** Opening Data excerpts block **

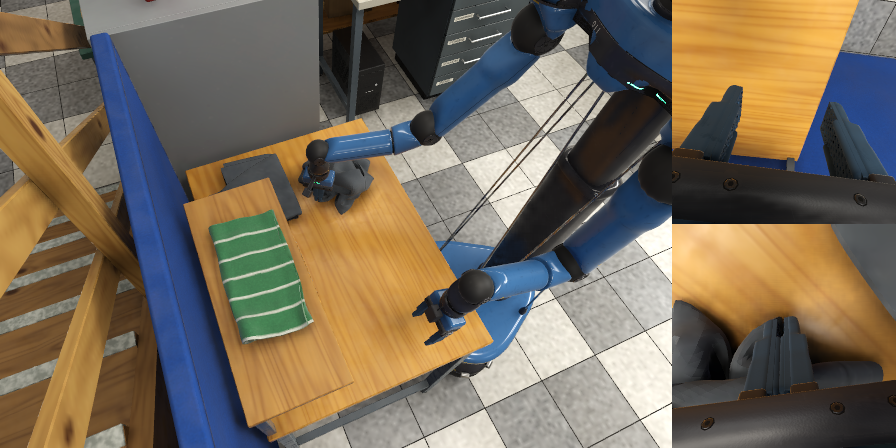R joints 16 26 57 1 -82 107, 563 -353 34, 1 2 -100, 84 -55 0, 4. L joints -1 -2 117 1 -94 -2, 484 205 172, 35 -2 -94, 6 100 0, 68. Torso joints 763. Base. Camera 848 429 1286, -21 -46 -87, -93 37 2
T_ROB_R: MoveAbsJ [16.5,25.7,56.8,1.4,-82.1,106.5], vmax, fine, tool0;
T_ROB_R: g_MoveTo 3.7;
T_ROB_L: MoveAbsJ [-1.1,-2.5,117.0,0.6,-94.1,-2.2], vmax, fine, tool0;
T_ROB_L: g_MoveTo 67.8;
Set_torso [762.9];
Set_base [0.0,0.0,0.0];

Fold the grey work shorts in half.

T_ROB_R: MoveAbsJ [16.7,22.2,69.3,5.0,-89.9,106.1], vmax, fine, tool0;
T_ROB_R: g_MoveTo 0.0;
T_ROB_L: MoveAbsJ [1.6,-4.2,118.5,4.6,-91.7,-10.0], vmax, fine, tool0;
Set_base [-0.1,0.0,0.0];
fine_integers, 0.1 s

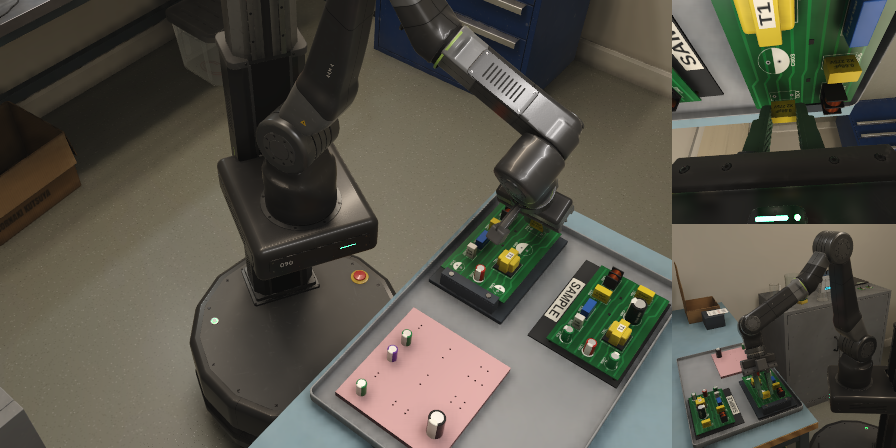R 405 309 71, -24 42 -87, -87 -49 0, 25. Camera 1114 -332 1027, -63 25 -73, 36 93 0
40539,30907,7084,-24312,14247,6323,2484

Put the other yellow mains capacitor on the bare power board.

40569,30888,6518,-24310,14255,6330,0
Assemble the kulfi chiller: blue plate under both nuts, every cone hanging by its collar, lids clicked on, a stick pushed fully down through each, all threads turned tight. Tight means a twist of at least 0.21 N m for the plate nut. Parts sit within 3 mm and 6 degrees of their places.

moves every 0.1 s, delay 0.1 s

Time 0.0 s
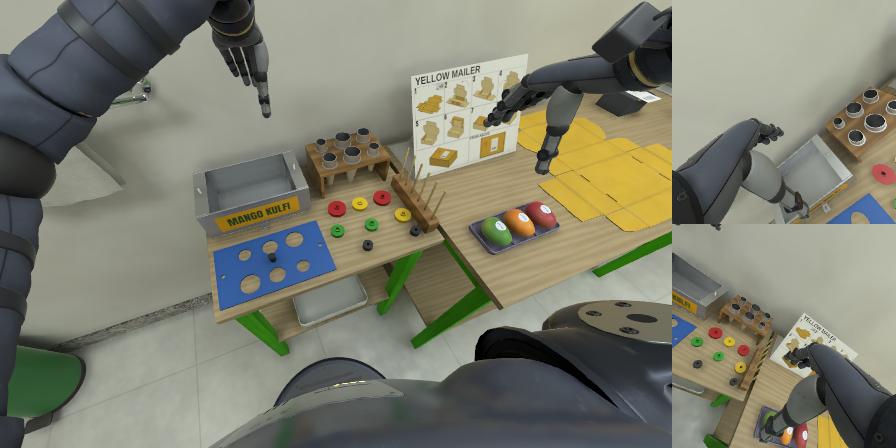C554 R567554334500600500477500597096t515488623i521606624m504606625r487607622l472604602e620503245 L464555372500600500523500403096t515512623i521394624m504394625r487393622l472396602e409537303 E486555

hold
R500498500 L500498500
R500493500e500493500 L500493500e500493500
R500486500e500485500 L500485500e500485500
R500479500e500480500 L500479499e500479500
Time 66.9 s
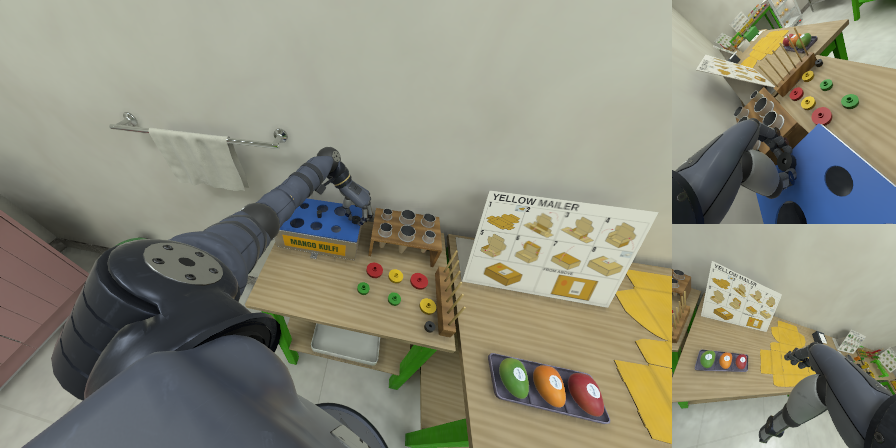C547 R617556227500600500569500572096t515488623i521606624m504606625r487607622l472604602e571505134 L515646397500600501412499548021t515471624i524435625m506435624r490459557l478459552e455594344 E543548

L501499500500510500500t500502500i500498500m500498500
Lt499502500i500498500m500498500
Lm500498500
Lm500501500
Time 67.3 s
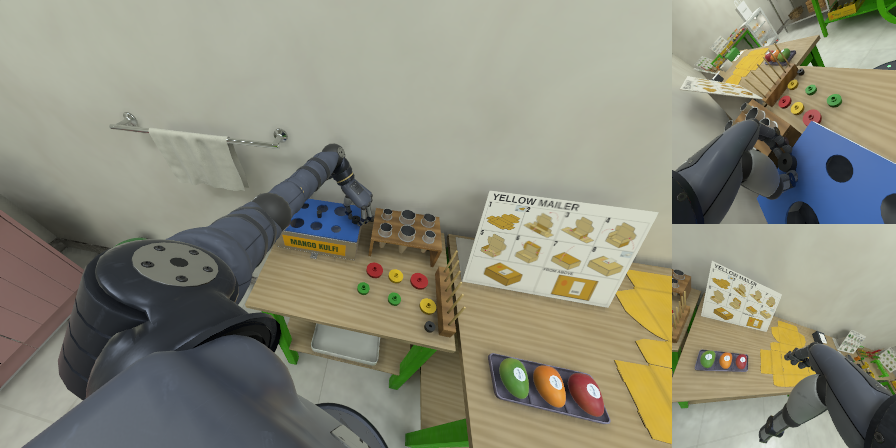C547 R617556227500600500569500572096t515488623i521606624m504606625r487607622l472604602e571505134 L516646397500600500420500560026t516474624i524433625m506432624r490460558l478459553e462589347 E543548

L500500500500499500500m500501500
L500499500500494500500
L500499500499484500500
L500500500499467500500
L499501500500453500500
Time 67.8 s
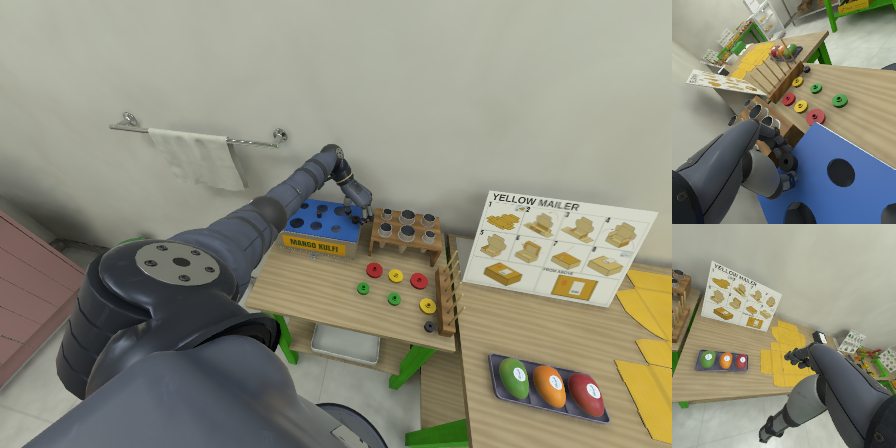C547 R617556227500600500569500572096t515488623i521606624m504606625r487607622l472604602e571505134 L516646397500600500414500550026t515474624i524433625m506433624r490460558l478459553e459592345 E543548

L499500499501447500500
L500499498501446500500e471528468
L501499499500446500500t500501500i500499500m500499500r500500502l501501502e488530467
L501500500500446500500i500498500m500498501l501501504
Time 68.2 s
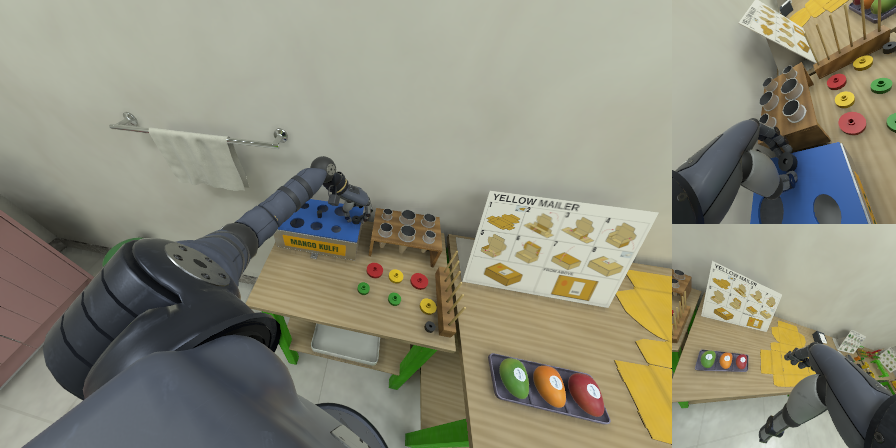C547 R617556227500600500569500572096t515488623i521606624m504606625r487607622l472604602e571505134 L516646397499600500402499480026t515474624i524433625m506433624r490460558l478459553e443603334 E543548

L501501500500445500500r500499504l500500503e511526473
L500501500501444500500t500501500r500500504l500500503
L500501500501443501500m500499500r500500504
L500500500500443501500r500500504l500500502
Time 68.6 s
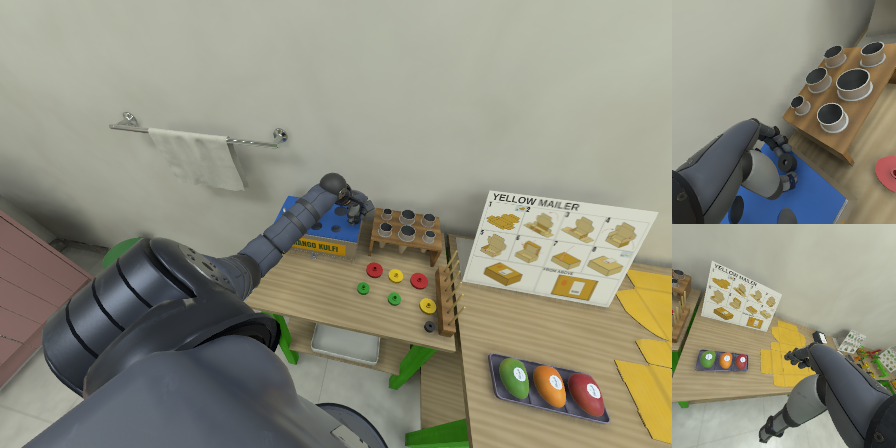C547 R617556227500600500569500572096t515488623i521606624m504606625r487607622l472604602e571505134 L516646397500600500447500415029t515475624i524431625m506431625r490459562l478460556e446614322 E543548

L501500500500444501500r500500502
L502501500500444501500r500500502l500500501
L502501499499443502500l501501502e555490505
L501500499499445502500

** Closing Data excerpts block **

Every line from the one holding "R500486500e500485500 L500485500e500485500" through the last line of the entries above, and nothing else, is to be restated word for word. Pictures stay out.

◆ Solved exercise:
R500486500e500485500 L500485500e500485500
R500479500e500480500 L500479499e500479500
Time 66.9 s
C547 R617556227500600500569500572096t515488623i521606624m504606625r487607622l472604602e571505134 L515646397500600501412499548021t515471624i524435625m506435624r490459557l478459552e455594344 E543548

L501499500500510500500t500502500i500498500m500498500
Lt499502500i500498500m500498500
Lm500498500
Lm500501500
Time 67.3 s
C547 R617556227500600500569500572096t515488623i521606624m504606625r487607622l472604602e571505134 L516646397500600500420500560026t516474624i524433625m506432624r490460558l478459553e462589347 E543548

L500500500500499500500m500501500
L500499500500494500500
L500499500499484500500
L500500500499467500500
L499501500500453500500
Time 67.8 s
C547 R617556227500600500569500572096t515488623i521606624m504606625r487607622l472604602e571505134 L516646397500600500414500550026t515474624i524433625m506433624r490460558l478459553e459592345 E543548

L499500499501447500500
L500499498501446500500e471528468
L501499499500446500500t500501500i500499500m500499500r500500502l501501502e488530467
L501500500500446500500i500498500m500498501l501501504
Time 68.2 s
C547 R617556227500600500569500572096t515488623i521606624m504606625r487607622l472604602e571505134 L516646397499600500402499480026t515474624i524433625m506433624r490460558l478459553e443603334 E543548

L501501500500445500500r500499504l500500503e511526473
L500501500501444500500t500501500r500500504l500500503
L500501500501443501500m500499500r500500504
L500500500500443501500r500500504l500500502
Time 68.6 s
C547 R617556227500600500569500572096t515488623i521606624m504606625r487607622l472604602e571505134 L516646397500600500447500415029t515475624i524431625m506431625r490459562l478460556e446614322 E543548

L501500500500444501500r500500502
L502501500500444501500r500500502l500500501
L502501499499443502500l501501502e555490505
L501500499499445502500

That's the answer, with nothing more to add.